Analytical model of Weibel-mediated electron-ion collisionless shock formation

We address the formation of ion-electron collisionless shocks in the non-relativistic regime. The shocks formed by the non-linear evolution of the Weibel-type instabilities, arise during plasma collisions in numerous high-energy astrophysical scenario such as pulsar wind nebulae or supernova remnants [N. Kato et al, Astrophys. J. Lett. 2008, T. Piran, Rev. Mod. Phys. 2004]. For the first time, a predictive fully analytical model of the ion Weibel saturation based on the coalescence of filaments is presented and allows to describe the evolution of the plasma and its characteristics until shock-formation [C. Ruyer et al, Phys.
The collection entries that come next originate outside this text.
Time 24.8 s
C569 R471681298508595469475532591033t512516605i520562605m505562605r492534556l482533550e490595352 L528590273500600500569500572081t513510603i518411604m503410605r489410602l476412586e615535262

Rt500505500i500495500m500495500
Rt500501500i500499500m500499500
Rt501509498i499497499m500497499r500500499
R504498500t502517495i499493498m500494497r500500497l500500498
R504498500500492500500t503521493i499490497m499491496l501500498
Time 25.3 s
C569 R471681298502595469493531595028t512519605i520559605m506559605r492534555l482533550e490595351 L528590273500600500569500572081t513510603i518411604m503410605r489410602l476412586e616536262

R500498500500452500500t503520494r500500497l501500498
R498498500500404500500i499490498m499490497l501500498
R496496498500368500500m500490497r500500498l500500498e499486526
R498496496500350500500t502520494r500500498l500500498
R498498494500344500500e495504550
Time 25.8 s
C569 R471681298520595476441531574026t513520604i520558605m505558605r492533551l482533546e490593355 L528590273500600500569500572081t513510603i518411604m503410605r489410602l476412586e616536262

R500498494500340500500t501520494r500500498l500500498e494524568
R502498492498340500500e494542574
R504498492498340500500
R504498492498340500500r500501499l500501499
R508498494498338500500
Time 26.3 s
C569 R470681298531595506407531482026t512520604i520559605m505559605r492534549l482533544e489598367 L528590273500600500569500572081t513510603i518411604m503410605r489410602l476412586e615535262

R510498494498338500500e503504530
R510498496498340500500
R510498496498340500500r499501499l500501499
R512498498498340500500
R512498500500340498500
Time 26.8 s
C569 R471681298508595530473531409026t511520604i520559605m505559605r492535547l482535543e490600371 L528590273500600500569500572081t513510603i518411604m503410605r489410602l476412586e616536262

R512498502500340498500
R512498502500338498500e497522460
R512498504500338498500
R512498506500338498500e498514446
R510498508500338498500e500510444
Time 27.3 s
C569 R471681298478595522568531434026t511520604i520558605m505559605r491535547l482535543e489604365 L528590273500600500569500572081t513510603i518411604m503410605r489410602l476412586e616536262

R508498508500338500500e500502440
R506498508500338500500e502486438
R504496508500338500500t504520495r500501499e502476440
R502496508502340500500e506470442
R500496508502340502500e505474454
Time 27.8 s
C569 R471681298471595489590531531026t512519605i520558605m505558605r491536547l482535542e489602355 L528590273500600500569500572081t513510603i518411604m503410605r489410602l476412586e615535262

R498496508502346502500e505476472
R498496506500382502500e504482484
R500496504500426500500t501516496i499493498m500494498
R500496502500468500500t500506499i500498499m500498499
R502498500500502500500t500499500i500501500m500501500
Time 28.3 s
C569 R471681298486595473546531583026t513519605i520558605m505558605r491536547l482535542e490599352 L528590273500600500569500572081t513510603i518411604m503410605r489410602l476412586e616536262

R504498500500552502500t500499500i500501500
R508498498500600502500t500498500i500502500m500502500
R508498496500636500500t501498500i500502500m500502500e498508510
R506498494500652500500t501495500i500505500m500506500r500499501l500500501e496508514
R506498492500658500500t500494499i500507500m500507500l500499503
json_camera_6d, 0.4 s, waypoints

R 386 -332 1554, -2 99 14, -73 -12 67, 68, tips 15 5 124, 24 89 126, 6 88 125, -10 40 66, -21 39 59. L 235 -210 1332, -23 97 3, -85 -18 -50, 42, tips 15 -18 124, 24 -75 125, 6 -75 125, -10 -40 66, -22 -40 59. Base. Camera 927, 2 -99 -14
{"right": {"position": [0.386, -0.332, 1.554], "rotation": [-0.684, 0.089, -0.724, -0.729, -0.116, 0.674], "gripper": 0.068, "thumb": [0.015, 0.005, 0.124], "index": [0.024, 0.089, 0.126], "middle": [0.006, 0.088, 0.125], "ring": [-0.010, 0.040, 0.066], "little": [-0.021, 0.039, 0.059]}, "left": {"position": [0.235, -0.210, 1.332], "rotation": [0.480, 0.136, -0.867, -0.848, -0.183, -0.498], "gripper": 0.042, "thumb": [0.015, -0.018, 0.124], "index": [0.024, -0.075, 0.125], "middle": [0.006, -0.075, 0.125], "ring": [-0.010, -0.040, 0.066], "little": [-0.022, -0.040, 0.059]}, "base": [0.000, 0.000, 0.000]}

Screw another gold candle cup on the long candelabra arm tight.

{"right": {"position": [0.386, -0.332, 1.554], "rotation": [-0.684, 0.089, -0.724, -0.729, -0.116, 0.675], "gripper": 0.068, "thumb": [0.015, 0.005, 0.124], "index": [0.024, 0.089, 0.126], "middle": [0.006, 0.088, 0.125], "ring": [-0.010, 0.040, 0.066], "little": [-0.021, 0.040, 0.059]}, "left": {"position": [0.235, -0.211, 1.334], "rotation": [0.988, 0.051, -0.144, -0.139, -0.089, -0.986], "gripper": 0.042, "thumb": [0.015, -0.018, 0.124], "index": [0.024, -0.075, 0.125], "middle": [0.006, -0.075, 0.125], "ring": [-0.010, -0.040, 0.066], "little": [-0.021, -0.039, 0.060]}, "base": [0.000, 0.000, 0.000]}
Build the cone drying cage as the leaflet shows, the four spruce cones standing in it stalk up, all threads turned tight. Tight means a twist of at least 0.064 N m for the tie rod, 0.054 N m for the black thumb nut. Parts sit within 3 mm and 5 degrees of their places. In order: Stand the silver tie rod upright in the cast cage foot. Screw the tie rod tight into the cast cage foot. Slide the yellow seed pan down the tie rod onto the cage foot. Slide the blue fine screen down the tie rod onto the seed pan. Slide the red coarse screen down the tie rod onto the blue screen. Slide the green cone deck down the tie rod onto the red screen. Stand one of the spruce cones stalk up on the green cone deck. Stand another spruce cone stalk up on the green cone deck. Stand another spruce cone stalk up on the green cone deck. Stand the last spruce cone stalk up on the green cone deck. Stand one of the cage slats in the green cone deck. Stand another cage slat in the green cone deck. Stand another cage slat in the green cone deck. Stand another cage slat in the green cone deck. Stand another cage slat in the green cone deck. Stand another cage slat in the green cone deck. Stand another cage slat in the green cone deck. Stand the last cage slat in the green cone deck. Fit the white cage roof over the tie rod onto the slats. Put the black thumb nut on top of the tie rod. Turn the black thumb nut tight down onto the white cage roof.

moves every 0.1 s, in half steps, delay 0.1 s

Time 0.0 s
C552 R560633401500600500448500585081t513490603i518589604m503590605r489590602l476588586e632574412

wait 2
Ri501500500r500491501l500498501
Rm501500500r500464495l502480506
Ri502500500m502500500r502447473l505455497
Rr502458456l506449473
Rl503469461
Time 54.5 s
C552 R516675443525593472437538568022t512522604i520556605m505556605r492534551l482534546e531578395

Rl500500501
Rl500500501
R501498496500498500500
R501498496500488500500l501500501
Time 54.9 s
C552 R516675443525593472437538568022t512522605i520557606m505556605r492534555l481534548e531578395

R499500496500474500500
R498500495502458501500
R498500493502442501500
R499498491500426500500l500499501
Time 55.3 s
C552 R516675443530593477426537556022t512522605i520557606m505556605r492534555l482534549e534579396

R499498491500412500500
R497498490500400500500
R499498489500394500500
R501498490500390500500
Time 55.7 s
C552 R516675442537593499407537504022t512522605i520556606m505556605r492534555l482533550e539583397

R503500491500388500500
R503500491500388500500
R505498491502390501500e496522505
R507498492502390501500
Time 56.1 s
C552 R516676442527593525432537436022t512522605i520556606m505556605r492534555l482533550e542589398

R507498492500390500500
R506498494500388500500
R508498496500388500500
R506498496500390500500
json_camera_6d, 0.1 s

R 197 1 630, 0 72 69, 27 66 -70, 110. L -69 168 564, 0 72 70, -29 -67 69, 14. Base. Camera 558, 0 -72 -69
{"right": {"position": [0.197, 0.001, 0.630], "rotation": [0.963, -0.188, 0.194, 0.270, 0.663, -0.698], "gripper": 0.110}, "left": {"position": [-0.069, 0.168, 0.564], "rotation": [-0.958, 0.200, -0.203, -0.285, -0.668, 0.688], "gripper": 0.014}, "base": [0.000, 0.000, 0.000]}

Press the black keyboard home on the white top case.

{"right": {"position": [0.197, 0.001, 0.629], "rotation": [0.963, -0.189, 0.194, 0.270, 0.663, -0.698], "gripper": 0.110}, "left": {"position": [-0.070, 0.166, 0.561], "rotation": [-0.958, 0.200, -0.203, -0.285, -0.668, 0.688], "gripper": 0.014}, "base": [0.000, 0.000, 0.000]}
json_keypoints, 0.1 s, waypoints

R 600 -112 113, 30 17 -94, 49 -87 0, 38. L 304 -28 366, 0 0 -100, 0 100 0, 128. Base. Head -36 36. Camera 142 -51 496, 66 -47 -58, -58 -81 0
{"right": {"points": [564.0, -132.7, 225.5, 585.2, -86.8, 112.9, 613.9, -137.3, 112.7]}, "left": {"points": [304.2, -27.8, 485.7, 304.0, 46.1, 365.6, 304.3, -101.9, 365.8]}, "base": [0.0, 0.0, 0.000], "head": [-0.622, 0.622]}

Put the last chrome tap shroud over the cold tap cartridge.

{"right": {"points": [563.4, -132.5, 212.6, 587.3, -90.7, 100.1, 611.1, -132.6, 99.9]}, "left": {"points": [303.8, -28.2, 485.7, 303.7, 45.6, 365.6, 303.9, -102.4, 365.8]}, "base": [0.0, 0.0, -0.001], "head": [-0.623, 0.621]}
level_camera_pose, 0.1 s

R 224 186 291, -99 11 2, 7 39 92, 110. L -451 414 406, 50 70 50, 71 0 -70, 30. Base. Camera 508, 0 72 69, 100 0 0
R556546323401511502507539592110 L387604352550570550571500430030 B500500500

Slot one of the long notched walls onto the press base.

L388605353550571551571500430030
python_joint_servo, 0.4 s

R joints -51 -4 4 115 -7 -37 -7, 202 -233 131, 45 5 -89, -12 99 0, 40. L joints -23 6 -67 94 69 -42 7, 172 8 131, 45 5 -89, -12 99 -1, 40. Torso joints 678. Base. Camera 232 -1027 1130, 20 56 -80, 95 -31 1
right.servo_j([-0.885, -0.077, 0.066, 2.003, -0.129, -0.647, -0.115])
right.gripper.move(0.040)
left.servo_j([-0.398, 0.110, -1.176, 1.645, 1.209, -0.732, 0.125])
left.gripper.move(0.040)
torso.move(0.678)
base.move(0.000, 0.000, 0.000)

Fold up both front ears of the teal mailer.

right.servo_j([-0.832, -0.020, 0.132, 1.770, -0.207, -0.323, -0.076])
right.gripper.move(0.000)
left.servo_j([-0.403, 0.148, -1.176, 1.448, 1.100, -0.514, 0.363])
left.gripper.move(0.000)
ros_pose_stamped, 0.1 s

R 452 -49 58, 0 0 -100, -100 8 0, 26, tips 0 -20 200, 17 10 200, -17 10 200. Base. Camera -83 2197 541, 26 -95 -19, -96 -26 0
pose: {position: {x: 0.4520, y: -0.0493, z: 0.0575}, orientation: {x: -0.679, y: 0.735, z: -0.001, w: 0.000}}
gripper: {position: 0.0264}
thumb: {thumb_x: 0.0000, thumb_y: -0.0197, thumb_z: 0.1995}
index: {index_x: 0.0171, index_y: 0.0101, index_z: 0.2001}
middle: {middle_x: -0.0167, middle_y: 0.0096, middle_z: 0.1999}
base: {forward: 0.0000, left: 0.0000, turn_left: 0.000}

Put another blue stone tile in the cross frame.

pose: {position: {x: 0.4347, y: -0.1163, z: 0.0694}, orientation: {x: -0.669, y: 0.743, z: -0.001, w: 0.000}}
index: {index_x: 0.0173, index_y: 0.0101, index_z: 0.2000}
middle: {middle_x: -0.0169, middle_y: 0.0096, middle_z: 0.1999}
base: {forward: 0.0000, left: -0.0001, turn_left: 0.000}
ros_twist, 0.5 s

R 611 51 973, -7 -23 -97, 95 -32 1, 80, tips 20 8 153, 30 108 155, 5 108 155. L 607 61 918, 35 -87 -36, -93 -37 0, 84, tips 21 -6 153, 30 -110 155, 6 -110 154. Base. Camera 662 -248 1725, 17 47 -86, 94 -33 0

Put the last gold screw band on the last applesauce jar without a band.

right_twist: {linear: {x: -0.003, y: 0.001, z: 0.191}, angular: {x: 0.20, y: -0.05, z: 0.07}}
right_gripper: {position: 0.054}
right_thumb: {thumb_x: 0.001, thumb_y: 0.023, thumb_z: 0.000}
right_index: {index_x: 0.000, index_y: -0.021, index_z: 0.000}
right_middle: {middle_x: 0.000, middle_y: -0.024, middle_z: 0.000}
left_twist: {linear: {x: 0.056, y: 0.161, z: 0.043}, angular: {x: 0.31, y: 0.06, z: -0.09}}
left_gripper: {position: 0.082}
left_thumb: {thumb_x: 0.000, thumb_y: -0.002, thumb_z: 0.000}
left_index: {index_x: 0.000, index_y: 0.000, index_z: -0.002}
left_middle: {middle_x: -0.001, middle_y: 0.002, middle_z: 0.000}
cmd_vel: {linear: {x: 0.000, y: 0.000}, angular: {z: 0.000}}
Plasmas 2015]. It is compared successfully to Weibel-mediated shock simulations until quasi-isotropisation of the ions, and close to shock formation. Our model compares well with two different recent experiments [W. Fox et al, Phys. Rev. Lett. 2013, C. M. Huntington et al, Nat. Phys. 2015] and allows us to pinpoint the role of the electron screening on the ion-Weibel dynamics. Our theoretical results, supported by both experiments and simulations, proves for the first time the effect of an artificially low ion to electron mass ratio on the formation of collisionless shocks commonly used in many numerical works.